Claudio Invernizzi. Estuario; Montevideo, 2019. 309 páginas; 650 pesos.
El año que acaba de terminar se publicó la parte final de la trilogía de Puerto Vírgenes (Algo tan luminoso como una derrota) y en 2021 había aparecido la segunda (El pasado es un montón de cosas inconclusas). Es probable, entonces, que el mayor porcentaje de ocio que trae el verano al tiempo siempre escaso de los lectores otorgue una buena ocasión para acometer los tres libros. La tarea, más placentera que ardua, deberá comenzar, en todo caso, por La memoria obstinada de Puerto Vírgenes que marcó el regreso de un gran narrador que ya se había esbozado en la inolvidable La Pulseada (1989). Vuelve con mayor dominio de la técnica y sin perder una gota de aquella lozanía de los 30 años. Pinta su aldea y pinta su tiempo, con una historia que podría ser calificada de entrañable si el adjetivo no trajera el riesgo de opacar la tensión y el espesor que contiene.
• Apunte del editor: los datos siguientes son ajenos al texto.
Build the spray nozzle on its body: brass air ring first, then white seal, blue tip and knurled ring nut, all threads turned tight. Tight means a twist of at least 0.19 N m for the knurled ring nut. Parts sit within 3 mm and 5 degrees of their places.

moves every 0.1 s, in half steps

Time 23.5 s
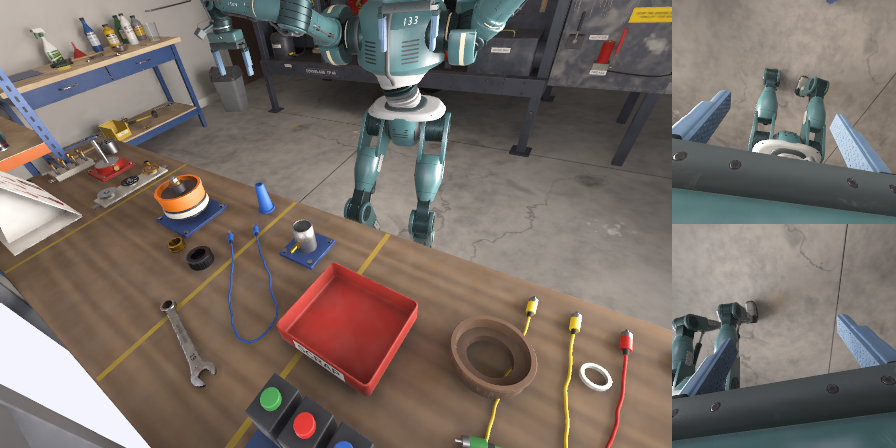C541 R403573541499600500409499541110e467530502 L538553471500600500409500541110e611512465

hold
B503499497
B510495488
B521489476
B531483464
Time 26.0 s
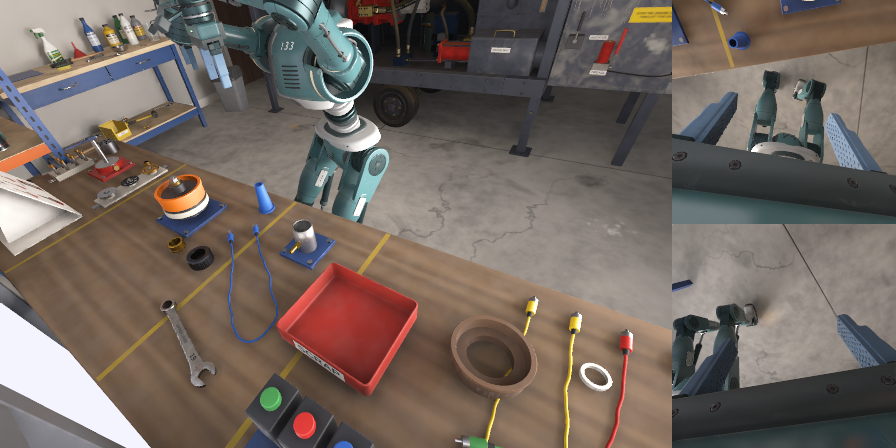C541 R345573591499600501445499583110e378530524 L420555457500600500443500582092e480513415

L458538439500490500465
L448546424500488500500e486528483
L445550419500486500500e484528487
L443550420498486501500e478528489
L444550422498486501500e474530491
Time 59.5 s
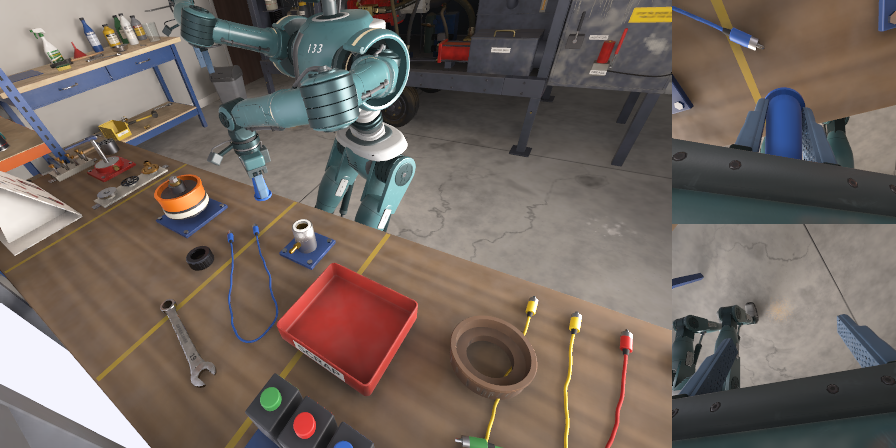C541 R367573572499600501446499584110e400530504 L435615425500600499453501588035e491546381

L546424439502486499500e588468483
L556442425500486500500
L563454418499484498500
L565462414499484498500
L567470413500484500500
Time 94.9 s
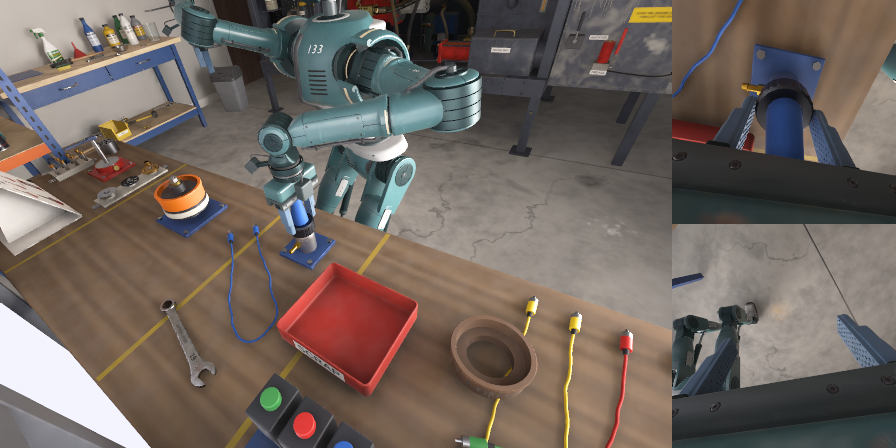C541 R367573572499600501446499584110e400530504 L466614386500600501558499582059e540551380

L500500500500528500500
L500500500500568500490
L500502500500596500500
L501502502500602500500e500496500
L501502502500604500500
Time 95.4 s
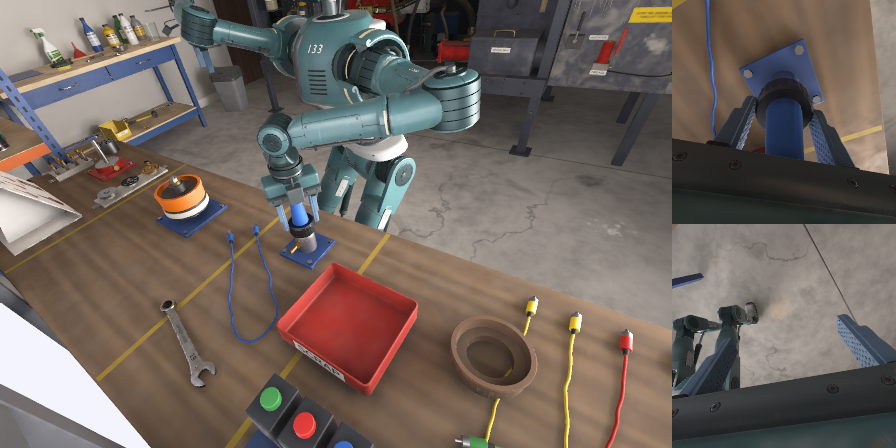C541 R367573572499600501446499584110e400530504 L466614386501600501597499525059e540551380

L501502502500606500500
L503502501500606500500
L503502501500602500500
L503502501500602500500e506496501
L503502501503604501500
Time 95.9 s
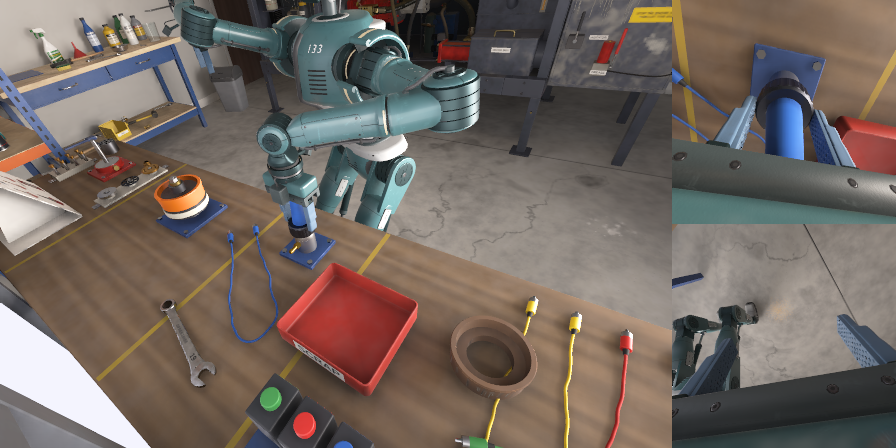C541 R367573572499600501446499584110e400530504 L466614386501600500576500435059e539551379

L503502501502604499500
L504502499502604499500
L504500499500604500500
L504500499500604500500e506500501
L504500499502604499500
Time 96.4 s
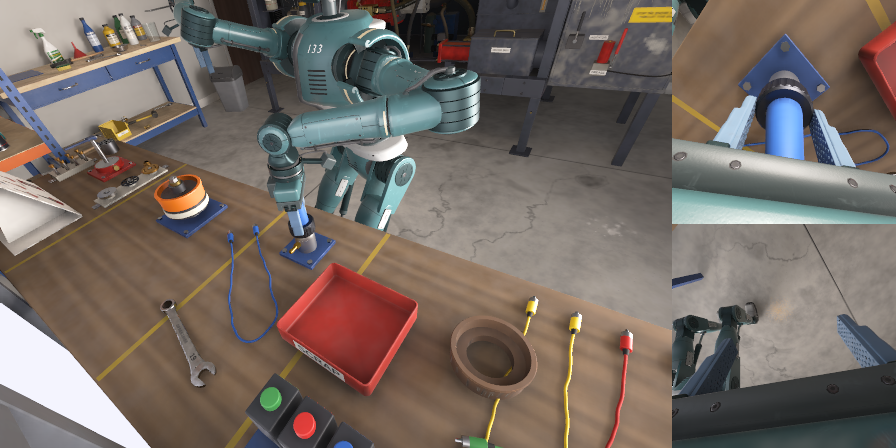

Es una novela política y es una novela de espías (en el sentido de El fantasma de Harlot, 1991, de Norman Mailer, por ejemplo), pero también es una novela que aborda los pliegues del deseo y la melancolía de lo crepuscular. El fragmento del encuentro con el viejo titiritero es una lección de estructura sin que se noten las costuras del prodigio, y los capítulos sobre el padre son una joya de sensibilidad. Tiene, por último, la virtud de delinear con claridad algunos personajes que luego reaparecerán en el ciclo, lo que exorciza el inevitable sentimiento de pérdida que ocurre cuando se lee la última página de un buen libro.